Federer demonstrates championship grit
TENNIS:THE AFTERSHOCK threatened to rival the seismic magnitude of Rafael Nadal’s exit from Wimbledon on Thursday night but the six-time champion Roger Federer came from two sets to love down to win a wonderful contest against Julien Benneteau 4-6, 6-7, 6-2, 7-6, 6-1.
Champions are more prone to find a loophole when it seems that a sentence has been delivered condemning them to defeat. The number three seed, though, will be the first to acknowledge that he had to scour the small print to discover the escape clause.
It was a marvellous effort from the 30-year-old Frenchman but ultimately it was fatigue as much as an errant game that proved his undoing. In the first set he didn’t afford Federer a single break point on his serve and Benneteau took the only one he was offered to win it 6-4.
There is a requirement in any sport that, to be successful, opportunities must be taken; champions are not immune, and Federer spurned six break points in the second, three of which would have given him the set.
Benneteau, who racked up 26 winners to his opponent’s 11, was rewarded for his tenacity by taking it to a tie-break. The Frenchman took a firm grasp from the outset, winning the first three points, before eventually closing it out 7-3.
He needed to hold his serve in the opening game of the third to ratchet up the pressure but Federer broke not once but twice and raced into a 4-0 lead, before taking the set 6-2. It proved the first occasion in the match where Federer dominated in terms of hitting outright winners.
The Swiss player had three break points in the fifth game of the fourth set but could not avail of any, and the set was eventually determined by the second tie-break of the match. The pivotal moment was the 13th point, unlucky for the Frenchman, as he pushed a backhand over the baseline. Federer found a decent second serve on the next point to win the tie-break 8-6.
Benneteau, on a four-match winning streak in terms of five-set contests, was visibly tiring. And his predicament appeared to worsen when he tweaked his left knee while serving an ace in the second game of the deciding set, hobbling around in the aftermath. He explained afterwards: “I was cramping in my quads and it was tough for me to have strong support to hit the ball well.”
The trainer was summoned and arrived one game later, on the changeover. The Frenchman received a quick massage but was promptly broken in the next game; vintage Federer dominating and hitting two glorious winners.

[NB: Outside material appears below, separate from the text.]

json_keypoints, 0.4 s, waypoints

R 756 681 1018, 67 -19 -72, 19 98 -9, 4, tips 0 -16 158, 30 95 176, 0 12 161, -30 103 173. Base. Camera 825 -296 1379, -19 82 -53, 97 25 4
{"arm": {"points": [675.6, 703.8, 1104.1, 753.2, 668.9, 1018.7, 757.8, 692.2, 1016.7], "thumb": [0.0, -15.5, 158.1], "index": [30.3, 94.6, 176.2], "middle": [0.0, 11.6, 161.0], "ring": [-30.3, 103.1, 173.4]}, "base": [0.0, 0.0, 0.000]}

Benneteau was spent physically and was not about to be offered any respite by the 16-time Grand Slam winner. Federer sensed blood and pounced on his wounded opponent as he broke again in the sixth game, before serving out for the match. There was an element of anti-climax to the way that the fifth set panned out but no one will cavil at the effort of Benneteau, the 29th seed.
Gracious in defeat, he said of Federer: “Mentally he’s a rock. He’s two sets down and he doesn’t show you anything. He has a great capacity to improve his game during a match. At the beginning of the third set I let my level drop a bit from the first two, and in five minutes it’s 4-0 (to him). He’s a champion.”
There was a lovely moment at the finish where the two players embraced. Federer explained that he had known Benneteau since he was 12 and that they were good friends. The Frenchman told him to go on and win the tournament. If he does, he’ll look back on this night with pride.